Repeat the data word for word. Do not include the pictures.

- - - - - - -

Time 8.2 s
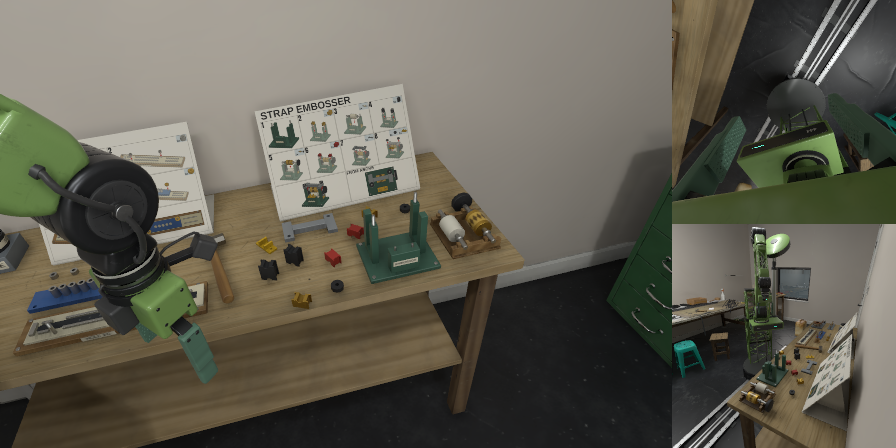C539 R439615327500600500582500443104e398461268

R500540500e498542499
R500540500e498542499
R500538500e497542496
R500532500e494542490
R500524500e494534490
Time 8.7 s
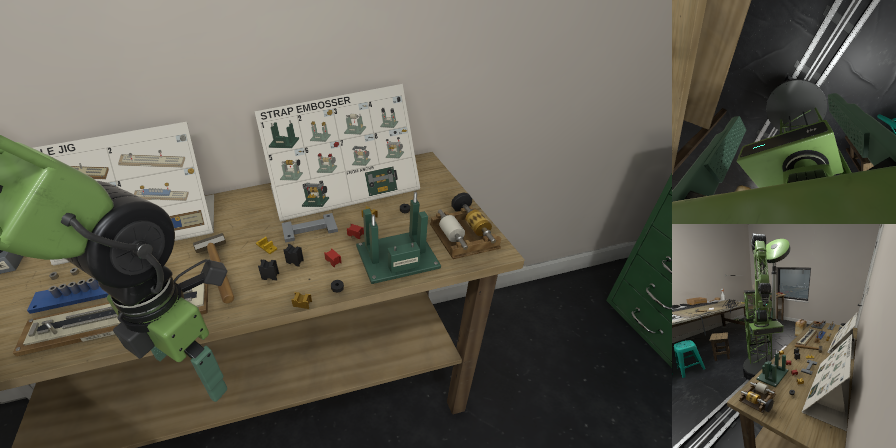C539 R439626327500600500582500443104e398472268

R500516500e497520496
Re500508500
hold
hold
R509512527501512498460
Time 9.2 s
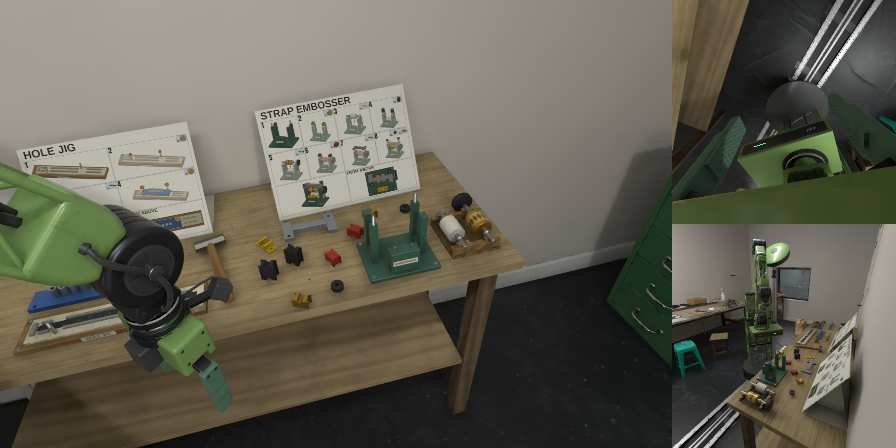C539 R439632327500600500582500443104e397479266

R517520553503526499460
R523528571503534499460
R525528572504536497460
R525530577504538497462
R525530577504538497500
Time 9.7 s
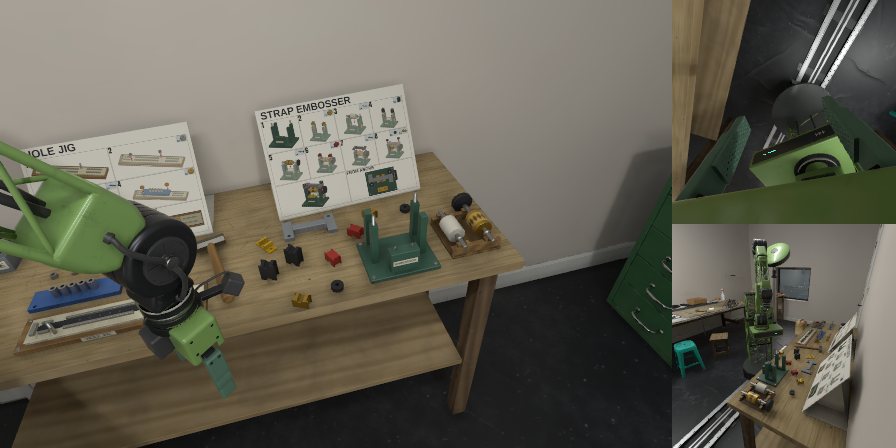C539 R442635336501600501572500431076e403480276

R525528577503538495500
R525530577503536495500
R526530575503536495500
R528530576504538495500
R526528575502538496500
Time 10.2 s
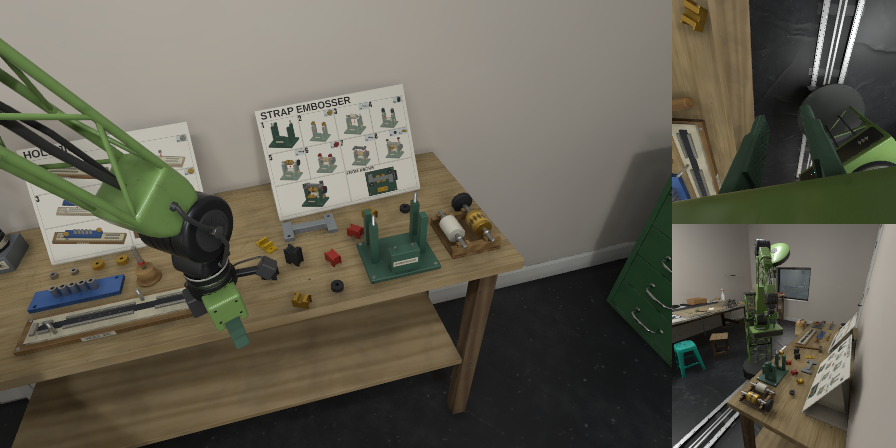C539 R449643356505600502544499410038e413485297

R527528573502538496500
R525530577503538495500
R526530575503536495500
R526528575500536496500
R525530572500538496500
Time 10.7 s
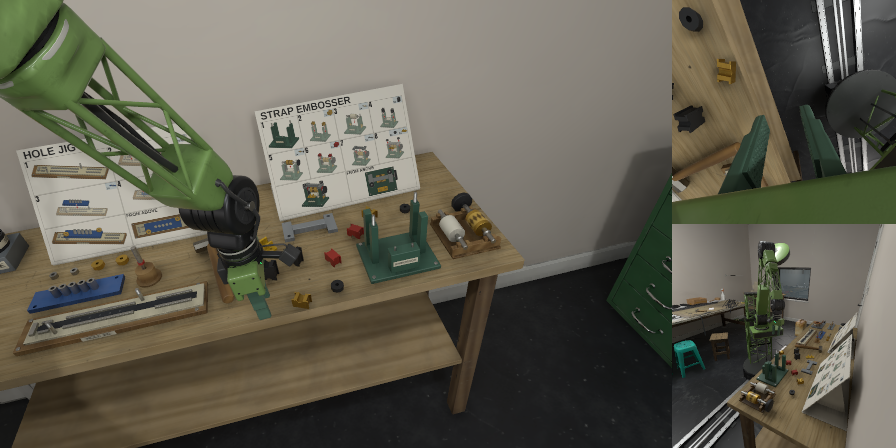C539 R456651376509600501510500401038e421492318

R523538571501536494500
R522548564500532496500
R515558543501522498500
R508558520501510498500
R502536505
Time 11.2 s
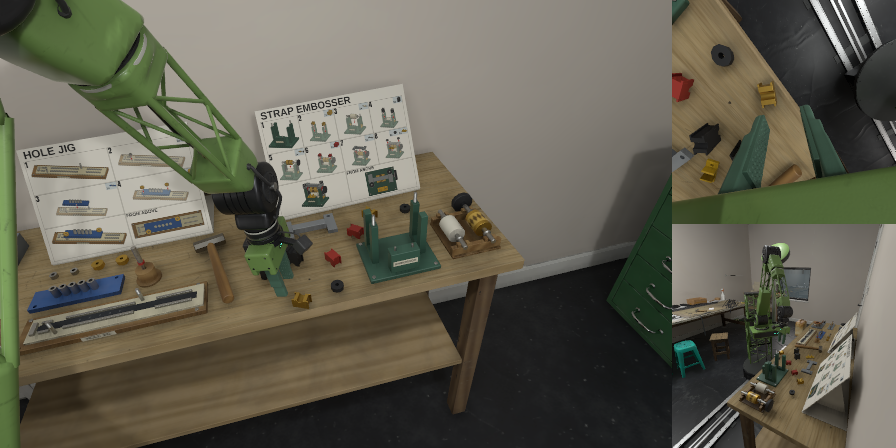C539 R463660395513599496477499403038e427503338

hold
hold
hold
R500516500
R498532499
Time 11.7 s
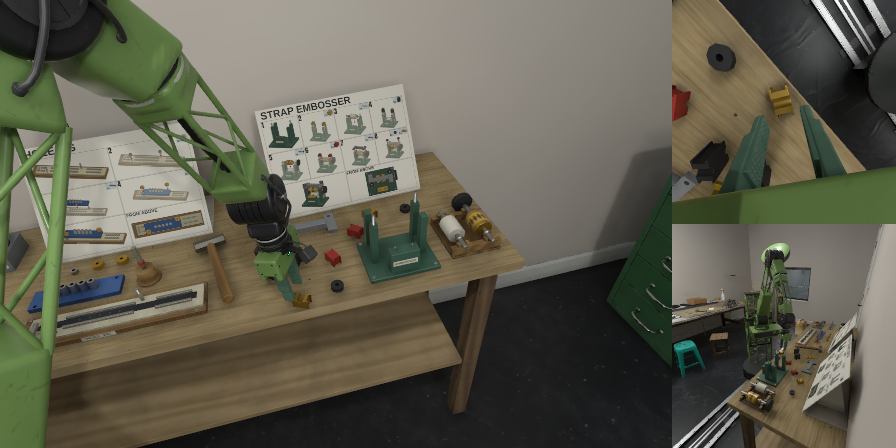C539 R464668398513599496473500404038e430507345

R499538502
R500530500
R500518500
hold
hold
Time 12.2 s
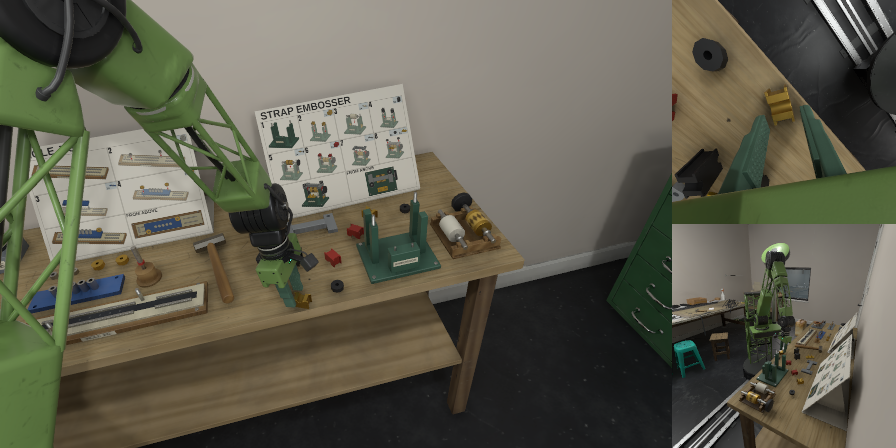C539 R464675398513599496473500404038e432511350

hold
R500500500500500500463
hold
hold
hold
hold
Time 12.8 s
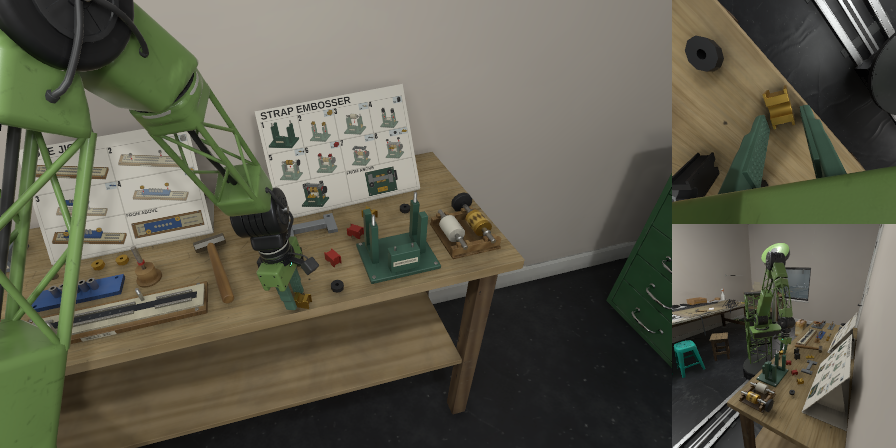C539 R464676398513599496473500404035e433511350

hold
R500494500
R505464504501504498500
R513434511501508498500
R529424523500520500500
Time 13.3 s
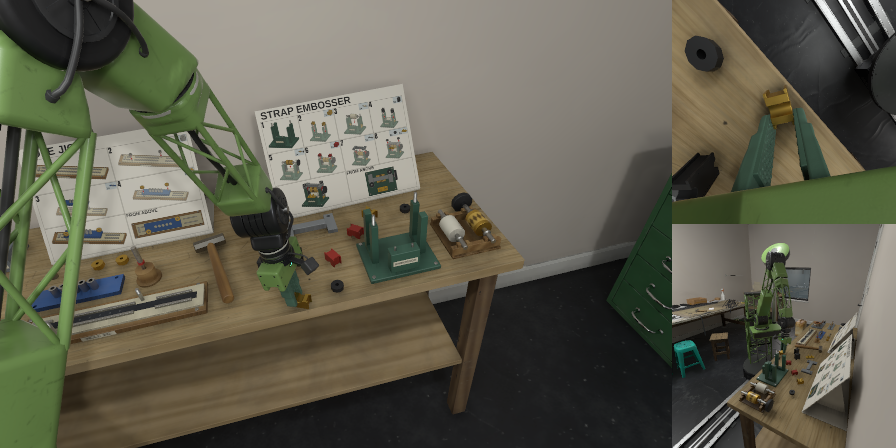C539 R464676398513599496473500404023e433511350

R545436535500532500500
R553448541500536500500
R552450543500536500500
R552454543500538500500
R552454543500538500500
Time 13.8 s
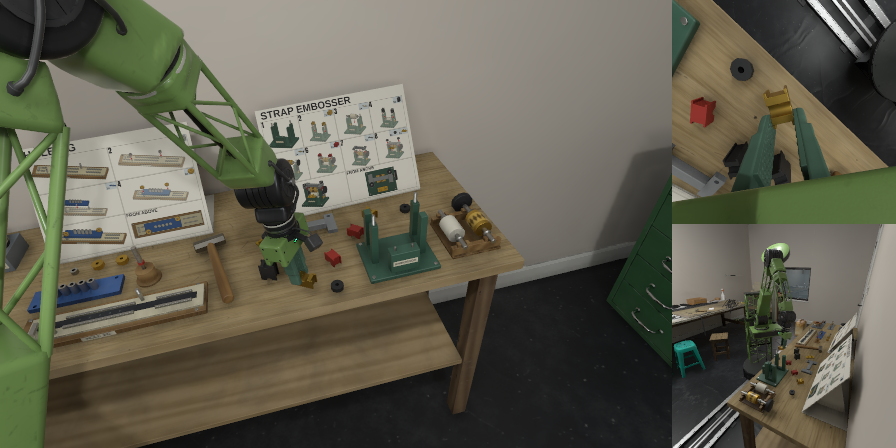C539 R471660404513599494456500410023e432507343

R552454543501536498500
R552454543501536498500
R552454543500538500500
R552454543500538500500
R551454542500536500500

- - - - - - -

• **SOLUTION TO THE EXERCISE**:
Time 8.2 s
C539 R439615327500600500582500443104e398461268

R500540500e498542499
R500540500e498542499
R500538500e497542496
R500532500e494542490
R500524500e494534490
Time 8.7 s
C539 R439626327500600500582500443104e398472268

R500516500e497520496
Re500508500
hold
hold
R509512527501512498460
Time 9.2 s
C539 R439632327500600500582500443104e397479266

R517520553503526499460
R523528571503534499460
R525528572504536497460
R525530577504538497462
R525530577504538497500
Time 9.7 s
C539 R442635336501600501572500431076e403480276

R525528577503538495500
R525530577503536495500
R526530575503536495500
R528530576504538495500
R526528575502538496500
Time 10.2 s
C539 R449643356505600502544499410038e413485297

R527528573502538496500
R525530577503538495500
R526530575503536495500
R526528575500536496500
R525530572500538496500
Time 10.7 s
C539 R456651376509600501510500401038e421492318

R523538571501536494500
R522548564500532496500
R515558543501522498500
R508558520501510498500
R502536505
Time 11.2 s
C539 R463660395513599496477499403038e427503338

hold
hold
hold
R500516500
R498532499
Time 11.7 s
C539 R464668398513599496473500404038e430507345

R499538502
R500530500
R500518500
hold
hold
Time 12.2 s
C539 R464675398513599496473500404038e432511350

hold
R500500500500500500463
hold
hold
hold
hold
Time 12.8 s
C539 R464676398513599496473500404035e433511350

hold
R500494500
R505464504501504498500
R513434511501508498500
R529424523500520500500
Time 13.3 s
C539 R464676398513599496473500404023e433511350

R545436535500532500500
R553448541500536500500
R552450543500536500500
R552454543500538500500
R552454543500538500500
Time 13.8 s
C539 R471660404513599494456500410023e432507343

R552454543501536498500
R552454543501536498500
R552454543500538500500
R552454543500538500500
R551454542500536500500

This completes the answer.